[Cryptography] Trapdoor symmetric key

Phillip Hallam-Baker hallam at gmail.com
Sun Sep 8 13:18:53 EDT 2013

On Sun, Sep 8, 2013 at 12:19 PM, Faré <fahree at gmail.com> wrote:

> On Sun, Sep 8, 2013 at 9:42 AM, Phillip Hallam-Baker <hallam at gmail.com>
> wrote:
> > Two caveats on the commentary about a symmetric key algorithm with a
> > trapdoor being a public key algorithm.
> >
> > 1) The trapdoor need not be a good public key algorithm, it can be
> flawed in
> > ways that would make it unsuited for use as a public key algorithm. For
> > instance being able to compute the private key from the public or deduce
> the
> > private key from multiple messages.
> >
> Then it's not a symmetric key algorithm with a trapdoor, it's just a
> broken algorithm.

But the compromise may only be visible if you have access to some
cryptographic technique which we don't currently have.

The point I am making is that a backdoor in a symmetric function need not
be a secure public key system, it could be a breakable one. And that is a
much wider class of function than public key cryptosystems. There are many
approaches that were tried before RSA and ECC were settled on.

> > 2) The trapdoor need not be a perfect decrypt. A trapdoor that reduced
> the
> > search space for brute force search from 128 bits to 64 or only worked on
> > some messages would be enough leverage for intercept purposes but make it
> > useless as a public key system.
> >
> I suppose the idea is that by using the same trapdoor algorithm or
> algorithm family
> and doubling the key size (e.g. 3DES style), you get a 256-bit
> symmetric key system
> that can be broken in 2^128 attempts by someone with the system's private
> key
> but 2^256 by someone without.

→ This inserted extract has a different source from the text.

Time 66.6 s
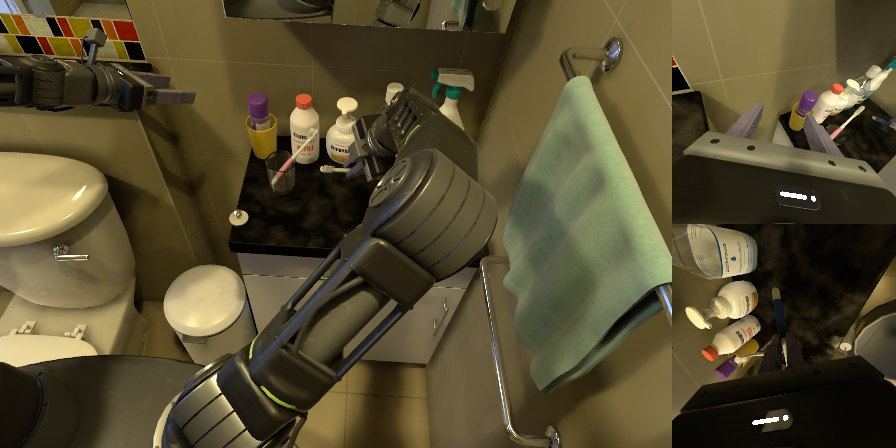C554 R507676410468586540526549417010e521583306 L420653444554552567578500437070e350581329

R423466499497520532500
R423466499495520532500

If in your message you then communicate 128
> bits
> of information about your symmetric key, the guy with the private key
> can easily crack your symmetric key, whereas others just can't.
> Therefore that's a great public key cryptography system.

2^128 is still beyond the reach of brute force.

2^64 and a 128 bit key which is the one we usually use on the other hand...

Perhaps we should do a test, move to 256 bits on a specific date across the
net and see if the power consumption rises near the NSA data centers.